Tyson tells TMZ that some people are only against the Space Force because it was Trump's idea, but "just because it came from Trump, doesn't mean it's crazy." He says creating a separate Space Force would be similar to the Air Force splitting off from the Army and becoming its own branch in the 1940s. "Today, you're not questioning, 'why is there an Air Force,'" he argues.
So what does Tyson think the Space Force would be good for? Asteroid strikes, for one thing. "What happens when the next asteroid comes and it's going to take us out? I'm going to want a Space Force to bat the thing out of harm's way," he says.
Such strikes are a genuine threat, albeit a very unlikely one. And the Observer's Neel Patel makes a decent case that the military would be more suited to plan and carry out the response to an asteroid than a civilian organization like NASA, particularly if the U.S. decided to fire a nuclear missile at the asteroid in the hopes of throwing it off course. The Space Force has also received the support of many officials, including Air Force Chief of Staff David Goldfein and NASA Administrator Jim Bridenstine. But it's not a good idea.
According to The Wall Street Journal, which cited a 2016 study from the Government Accountability Office, there are currently "60 distinct entities that deal with assets in space." In fact, as I noted earlier this month, the U.S. already has a kind of Space Force: the Air Force Space Command, which employs more than 36,000 people. Is there really a need to make the Space Command larger, or to add to the alphabet soup of space agencies?

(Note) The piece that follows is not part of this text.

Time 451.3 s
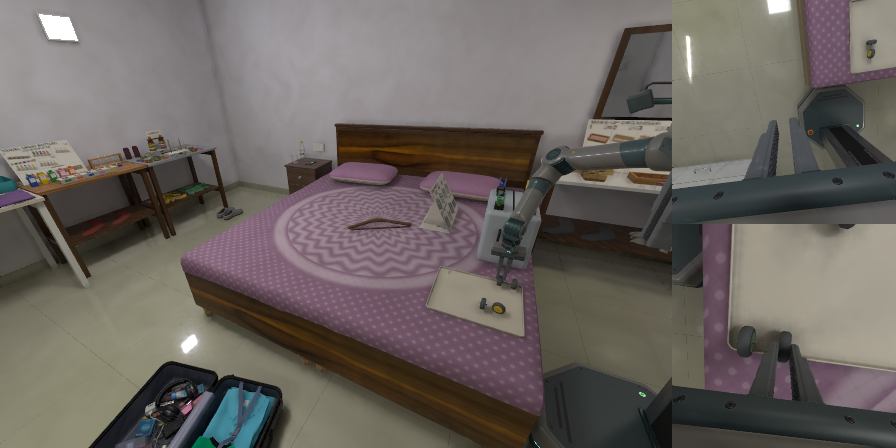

There's another problem. The U.N. Outer Space Treaty puts some limits on the militarization of space: It bans the use of weapons of mass destruction outside the Earth's atmosphere, and it prohibits the installation of military bases on asteroids or the moon. But as the University of Kent's Gbenga Oduntan writes, the treaty does not preclude member countries from deploying other kinds of weapons in space. If the Space Force triggers an extraterrestrial arms race, we could see "a total disruption of the agreed law that outer space is the common heritage of all humankind."
TMZ, meanwhile, asked Tyson if he would be willing to serve as an adviser on the Space Force. "When the government calls, we all have a duty, if you have a particular expertise that can serve the nation," he responded. "I think you need to serve."